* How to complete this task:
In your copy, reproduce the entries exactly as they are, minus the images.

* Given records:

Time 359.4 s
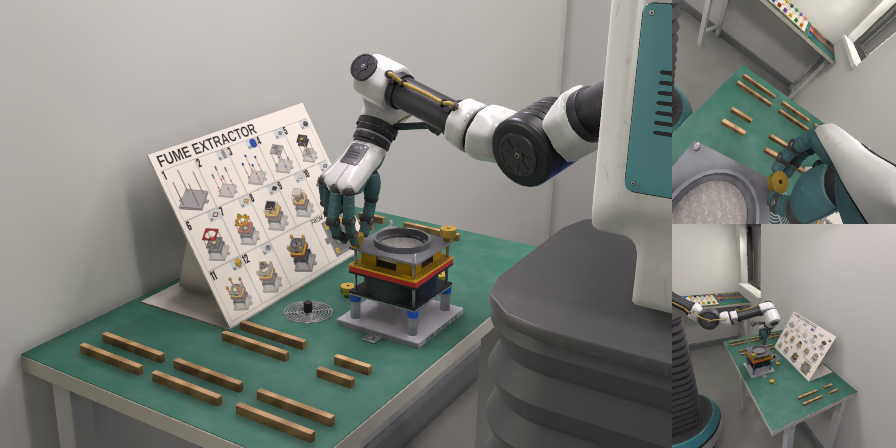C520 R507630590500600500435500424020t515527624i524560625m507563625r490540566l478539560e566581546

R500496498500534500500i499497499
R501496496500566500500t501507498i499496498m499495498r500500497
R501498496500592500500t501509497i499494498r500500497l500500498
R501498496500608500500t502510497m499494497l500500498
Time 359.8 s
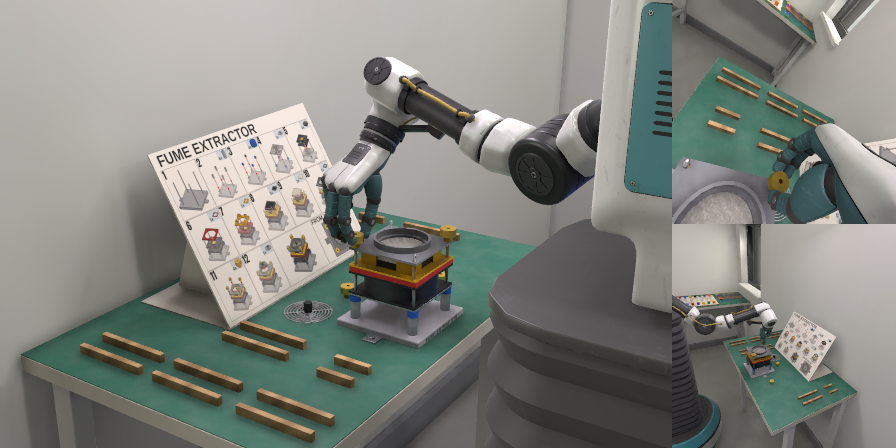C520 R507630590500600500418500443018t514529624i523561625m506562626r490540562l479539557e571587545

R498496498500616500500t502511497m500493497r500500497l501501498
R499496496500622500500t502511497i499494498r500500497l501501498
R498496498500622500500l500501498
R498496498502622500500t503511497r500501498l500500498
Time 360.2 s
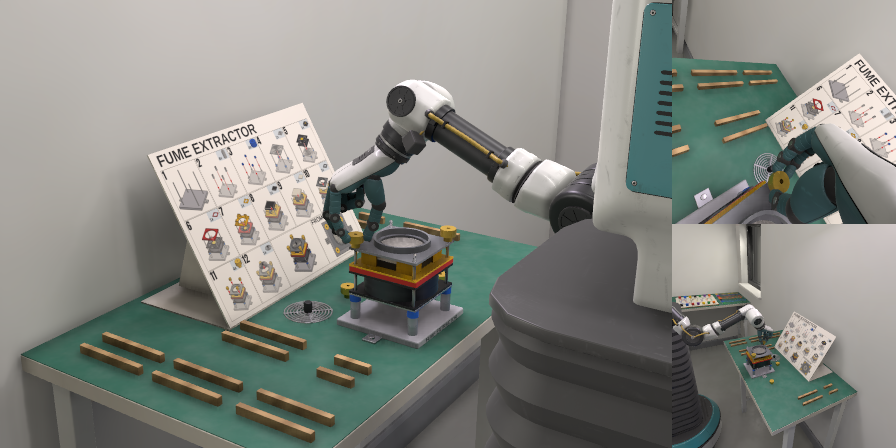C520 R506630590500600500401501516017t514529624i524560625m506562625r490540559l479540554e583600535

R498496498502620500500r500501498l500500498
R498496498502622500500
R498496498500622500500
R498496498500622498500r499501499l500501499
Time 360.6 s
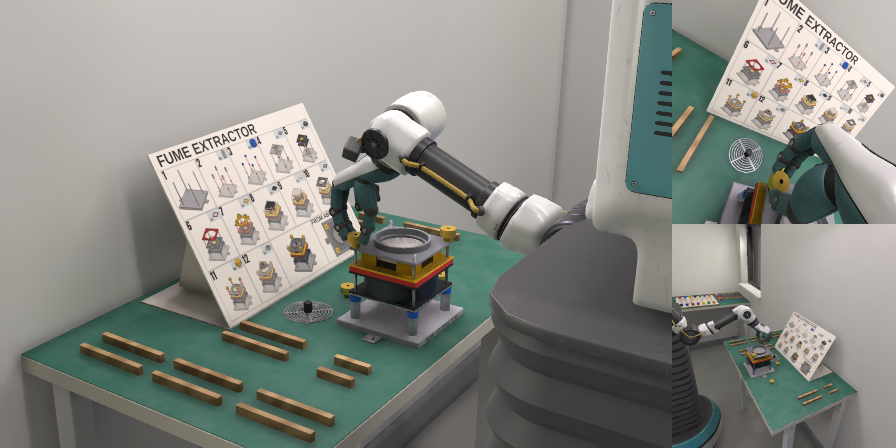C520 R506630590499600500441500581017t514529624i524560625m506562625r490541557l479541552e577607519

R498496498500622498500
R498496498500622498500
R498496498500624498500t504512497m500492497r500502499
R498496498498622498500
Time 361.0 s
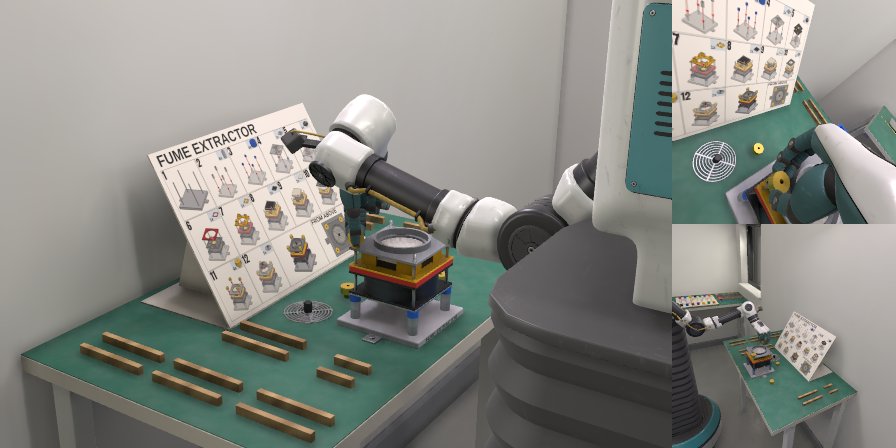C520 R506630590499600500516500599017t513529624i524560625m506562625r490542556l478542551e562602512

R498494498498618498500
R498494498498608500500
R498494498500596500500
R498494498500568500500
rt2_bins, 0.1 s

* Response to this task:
Time 359.4 s
C520 R507630590500600500435500424020t515527624i524560625m507563625r490540566l478539560e566581546

R500496498500534500500i499497499
R501496496500566500500t501507498i499496498m499495498r500500497
R501498496500592500500t501509497i499494498r500500497l500500498
R501498496500608500500t502510497m499494497l500500498
Time 359.8 s
C520 R507630590500600500418500443018t514529624i523561625m506562626r490540562l479539557e571587545

R498496498500616500500t502511497m500493497r500500497l501501498
R499496496500622500500t502511497i499494498r500500497l501501498
R498496498500622500500l500501498
R498496498502622500500t503511497r500501498l500500498
Time 360.2 s
C520 R506630590500600500401501516017t514529624i524560625m506562625r490540559l479540554e583600535

R498496498502620500500r500501498l500500498
R498496498502622500500
R498496498500622500500
R498496498500622498500r499501499l500501499
Time 360.6 s
C520 R506630590499600500441500581017t514529624i524560625m506562625r490541557l479541552e577607519

R498496498500622498500
R498496498500622498500
R498496498500624498500t504512497m500492497r500502499
R498496498498622498500
Time 361.0 s
C520 R506630590499600500516500599017t513529624i524560625m506562625r490542556l478542551e562602512

R498494498498618498500
R498494498498608500500
R498494498500596500500
R498494498500568500500
rt2_bins, 0.1 s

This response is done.